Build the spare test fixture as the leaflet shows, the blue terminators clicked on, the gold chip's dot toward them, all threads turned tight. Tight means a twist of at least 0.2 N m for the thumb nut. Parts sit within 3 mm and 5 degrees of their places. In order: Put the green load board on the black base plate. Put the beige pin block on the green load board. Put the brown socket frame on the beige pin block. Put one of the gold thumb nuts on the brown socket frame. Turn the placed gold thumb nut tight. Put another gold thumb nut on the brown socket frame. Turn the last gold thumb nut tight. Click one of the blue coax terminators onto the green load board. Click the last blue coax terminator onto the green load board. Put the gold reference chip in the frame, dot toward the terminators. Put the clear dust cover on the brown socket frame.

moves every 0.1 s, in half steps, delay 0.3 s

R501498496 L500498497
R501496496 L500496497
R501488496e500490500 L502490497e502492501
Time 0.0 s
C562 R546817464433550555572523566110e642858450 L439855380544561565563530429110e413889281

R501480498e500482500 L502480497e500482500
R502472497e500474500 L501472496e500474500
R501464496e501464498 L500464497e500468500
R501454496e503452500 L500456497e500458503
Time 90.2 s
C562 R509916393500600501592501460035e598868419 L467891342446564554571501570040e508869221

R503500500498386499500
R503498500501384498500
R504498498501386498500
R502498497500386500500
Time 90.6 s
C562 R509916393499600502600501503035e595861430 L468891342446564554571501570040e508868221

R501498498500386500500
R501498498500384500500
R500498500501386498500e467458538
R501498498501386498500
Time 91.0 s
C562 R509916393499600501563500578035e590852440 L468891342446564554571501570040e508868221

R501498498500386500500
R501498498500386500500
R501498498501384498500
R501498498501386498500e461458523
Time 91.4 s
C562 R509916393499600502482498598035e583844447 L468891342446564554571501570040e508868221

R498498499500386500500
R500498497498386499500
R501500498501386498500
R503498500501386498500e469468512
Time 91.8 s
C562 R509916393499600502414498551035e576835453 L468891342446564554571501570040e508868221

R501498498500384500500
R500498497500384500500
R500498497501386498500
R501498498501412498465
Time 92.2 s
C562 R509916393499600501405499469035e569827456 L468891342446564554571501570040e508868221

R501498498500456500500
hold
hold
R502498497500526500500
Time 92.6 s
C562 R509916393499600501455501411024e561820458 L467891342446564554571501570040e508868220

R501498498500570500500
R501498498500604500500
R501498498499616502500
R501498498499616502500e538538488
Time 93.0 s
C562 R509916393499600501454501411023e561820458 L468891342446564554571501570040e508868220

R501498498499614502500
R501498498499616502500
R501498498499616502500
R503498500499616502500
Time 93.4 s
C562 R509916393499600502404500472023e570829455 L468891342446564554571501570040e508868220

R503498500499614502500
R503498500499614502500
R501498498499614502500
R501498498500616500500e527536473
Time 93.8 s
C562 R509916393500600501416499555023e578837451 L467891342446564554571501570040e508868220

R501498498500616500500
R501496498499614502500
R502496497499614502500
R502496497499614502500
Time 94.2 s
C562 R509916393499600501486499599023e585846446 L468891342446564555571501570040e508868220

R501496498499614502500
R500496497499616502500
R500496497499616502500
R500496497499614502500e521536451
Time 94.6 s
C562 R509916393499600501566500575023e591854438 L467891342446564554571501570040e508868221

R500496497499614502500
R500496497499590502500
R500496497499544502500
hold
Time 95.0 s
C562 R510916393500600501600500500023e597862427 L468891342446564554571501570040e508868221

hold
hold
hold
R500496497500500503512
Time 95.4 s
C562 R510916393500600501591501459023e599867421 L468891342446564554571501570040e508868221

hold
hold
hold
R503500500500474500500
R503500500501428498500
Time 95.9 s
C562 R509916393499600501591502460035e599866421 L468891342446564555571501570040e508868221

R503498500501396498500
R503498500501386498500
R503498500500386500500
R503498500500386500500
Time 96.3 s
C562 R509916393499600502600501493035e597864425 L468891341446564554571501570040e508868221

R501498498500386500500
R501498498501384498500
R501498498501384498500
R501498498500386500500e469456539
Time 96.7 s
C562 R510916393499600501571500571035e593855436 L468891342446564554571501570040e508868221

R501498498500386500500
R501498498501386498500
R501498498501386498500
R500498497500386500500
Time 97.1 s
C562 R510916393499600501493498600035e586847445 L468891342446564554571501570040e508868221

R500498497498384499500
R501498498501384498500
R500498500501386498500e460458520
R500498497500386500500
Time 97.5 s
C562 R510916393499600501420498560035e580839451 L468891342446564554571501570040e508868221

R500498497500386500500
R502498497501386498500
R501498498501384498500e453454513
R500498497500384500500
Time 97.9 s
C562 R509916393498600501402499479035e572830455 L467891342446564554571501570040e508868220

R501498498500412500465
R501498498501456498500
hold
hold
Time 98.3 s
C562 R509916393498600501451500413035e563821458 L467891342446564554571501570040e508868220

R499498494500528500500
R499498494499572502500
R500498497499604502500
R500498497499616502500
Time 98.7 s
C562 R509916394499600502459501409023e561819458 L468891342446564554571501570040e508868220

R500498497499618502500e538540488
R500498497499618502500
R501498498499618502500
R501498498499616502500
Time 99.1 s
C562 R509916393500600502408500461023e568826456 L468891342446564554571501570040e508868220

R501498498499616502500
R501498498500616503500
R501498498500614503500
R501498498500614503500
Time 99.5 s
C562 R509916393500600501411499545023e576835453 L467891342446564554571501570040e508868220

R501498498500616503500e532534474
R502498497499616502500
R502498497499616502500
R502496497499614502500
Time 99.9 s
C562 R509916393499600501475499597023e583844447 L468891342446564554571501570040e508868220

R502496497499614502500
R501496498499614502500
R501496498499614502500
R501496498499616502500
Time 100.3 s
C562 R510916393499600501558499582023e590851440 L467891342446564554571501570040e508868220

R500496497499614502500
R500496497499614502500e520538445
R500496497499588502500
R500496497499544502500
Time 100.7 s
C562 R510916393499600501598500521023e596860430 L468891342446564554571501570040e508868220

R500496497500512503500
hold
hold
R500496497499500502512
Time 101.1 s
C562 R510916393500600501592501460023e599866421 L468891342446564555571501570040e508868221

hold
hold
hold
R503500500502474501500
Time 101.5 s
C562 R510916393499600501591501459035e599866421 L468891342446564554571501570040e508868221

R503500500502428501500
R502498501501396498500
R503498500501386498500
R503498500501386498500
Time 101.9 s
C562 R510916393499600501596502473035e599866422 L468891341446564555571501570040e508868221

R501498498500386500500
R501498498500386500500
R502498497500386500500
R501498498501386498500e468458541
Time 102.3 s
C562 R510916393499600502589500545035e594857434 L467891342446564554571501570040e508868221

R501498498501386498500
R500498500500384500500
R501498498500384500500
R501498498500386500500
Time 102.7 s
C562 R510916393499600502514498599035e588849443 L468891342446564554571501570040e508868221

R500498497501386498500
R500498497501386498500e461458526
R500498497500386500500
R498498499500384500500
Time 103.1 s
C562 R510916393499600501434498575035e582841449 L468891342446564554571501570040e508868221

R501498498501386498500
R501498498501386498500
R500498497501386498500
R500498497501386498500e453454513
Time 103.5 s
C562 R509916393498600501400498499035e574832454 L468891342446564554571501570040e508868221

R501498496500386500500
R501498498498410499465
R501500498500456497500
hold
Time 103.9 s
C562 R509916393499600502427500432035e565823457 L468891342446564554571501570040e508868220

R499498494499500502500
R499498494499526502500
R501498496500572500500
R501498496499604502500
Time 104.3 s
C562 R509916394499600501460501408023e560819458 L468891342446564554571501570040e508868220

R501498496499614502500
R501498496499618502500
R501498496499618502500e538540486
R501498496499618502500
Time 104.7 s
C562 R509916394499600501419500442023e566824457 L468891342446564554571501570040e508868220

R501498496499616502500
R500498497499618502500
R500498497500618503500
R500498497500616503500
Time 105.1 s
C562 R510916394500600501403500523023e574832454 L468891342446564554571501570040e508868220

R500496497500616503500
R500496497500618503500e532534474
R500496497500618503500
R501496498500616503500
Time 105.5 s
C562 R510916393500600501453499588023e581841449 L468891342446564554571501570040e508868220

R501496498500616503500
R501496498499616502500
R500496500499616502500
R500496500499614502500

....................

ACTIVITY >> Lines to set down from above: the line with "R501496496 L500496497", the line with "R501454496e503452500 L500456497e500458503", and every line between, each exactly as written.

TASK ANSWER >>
R501496496 L500496497
R501488496e500490500 L502490497e502492501
Time 0.0 s
C562 R546817464433550555572523566110e642858450 L439855380544561565563530429110e413889281

R501480498e500482500 L502480497e500482500
R502472497e500474500 L501472496e500474500
R501464496e501464498 L500464497e500468500
R501454496e503452500 L500456497e500458503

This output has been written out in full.